Здесь, на верхнем ярусе нар, было тепло, коптилка на столбе едва освещала небольшое пространство у лестницы, ведущей вниз, и капитан сначала услышал, как скрипят протестующе поочерёдно перекладины, а потом разглядел крупную фигуру в лохмотьях, взобравшуюся на помост по-собачьи, на четвереньках.
Сперва он не придал особого значения появлению чужака: мало ли по каким делам блукают зеки, замкнутые в тесном пространстве подземелья на долгие годы? Но потом насторожился, заметив, что ночной гость крадётся, не поднимаясь с колен, вдоль рядов спящих, внимательно вглядываясь в их лица, а в зубах его зажат поблёскивающий тускло нож!
Фролов лежал в самом конце настила, а потому, окончательно прогнав дрёму, успел собраться, сосредоточиться, пристально наблюдая сквозь прищур за приближающимся неумолимо грозным визитёром.
И когда тот, остановившись напротив капитана, взял в правую руку заточку и прыгнул, милиционер нанёс ему ребром ладони удар, целясь в кадык, одновременно отбив лезвие.
Зек рухнул рядом, изумлённо хрюкнув, попытался встать, но Фролов, ловко вскочив первым, крепко захватил голову противника – одной рукой за подбородок, другой прижал затылок и резко крутанул в сторону. Раздался характерный хруст сломанной шеи.
Нападавший всхрапнул, конвульсивно дёрнулся и затих. Никто из спящих по соседству не пошевелился даже. Не то чтобы они не слышали ничего, не видели скоротечной жестокой схватки. Просто наверняка руководствовались старой лагерной мудростью: меньше знаешь, дольше живёшь. Встревать в чужие дела, лично тебя не касающиеся, в зоне не принято.
Поблагодарив мысленно инструктора по рукопашному бою, гонявшего в своё время беспощадно милицейских курсантов до изнеможения и натаскавшего-таки их действовать в подобных ситуациях на автомате, не думая, капитан вынул из тёплой руки трупа заточку, сунул под свой матрац. Потом не без труда перетащил обмякшее безвольно тело на край настила и, поднатужившись, спихнул вниз.
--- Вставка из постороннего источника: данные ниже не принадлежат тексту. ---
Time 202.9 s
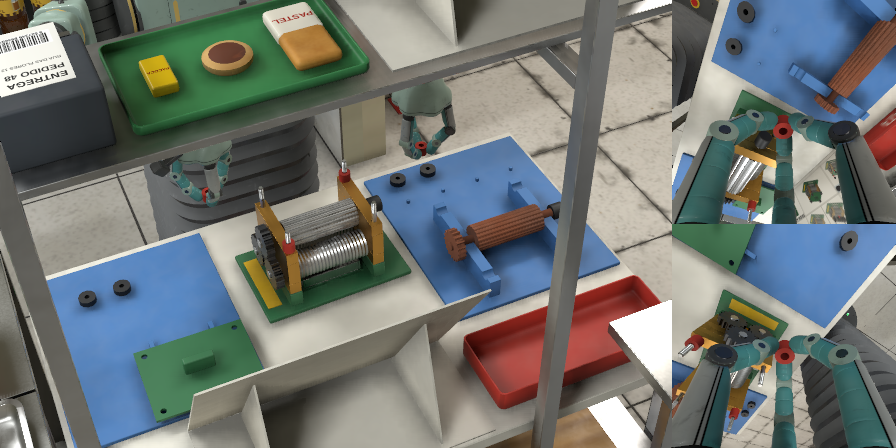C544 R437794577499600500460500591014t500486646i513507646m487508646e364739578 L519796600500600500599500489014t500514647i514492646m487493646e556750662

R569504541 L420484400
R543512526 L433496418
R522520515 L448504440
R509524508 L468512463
Через мгновенье из темноты послышался глухой удар – будто мешок картошки свалился.
Фролов вернулся на своё место и распластался на жёстком ложе. О том, что будет завтра, старался не думать. Если ты не в силах просчитать последствия своего поступка, не ломай понапрасну голову… «По крайней мере, свою, – хмыкнул он в темноте. – Чужую-то уже сломал!»
Остаток ночи провёл в полусне: дремал чутко, вполглаза, как пёс. Но попыток нападения больше не повторилось.
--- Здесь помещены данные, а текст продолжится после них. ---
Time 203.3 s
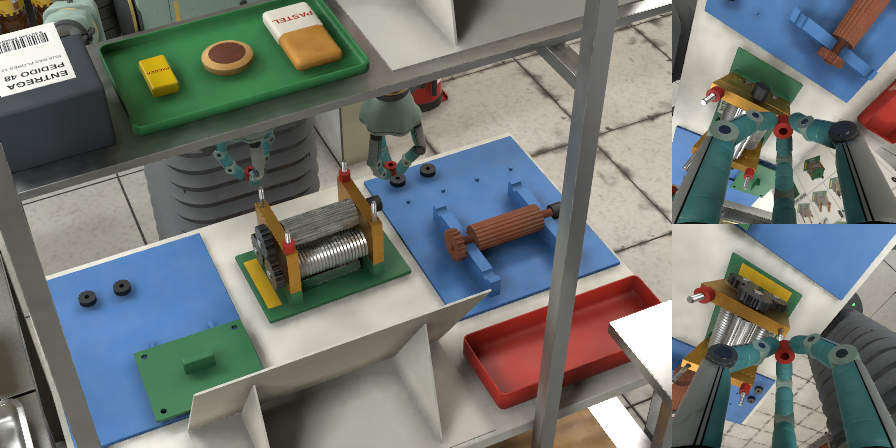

Когда основная часть каторжан разбрелась по рабочим местам, нарядчик обернулся к Фролову, не без одобрения хмыкнул:
– А ты, оказывается, мусорок резкий. Хряпу голыми руками завалил…
– Делов не знаю, – пожал плечами капитан. – Никакого Хряпу в глаза не видел… Да и потом: с чего на меня братве нападать? Пахан обещал не трогать.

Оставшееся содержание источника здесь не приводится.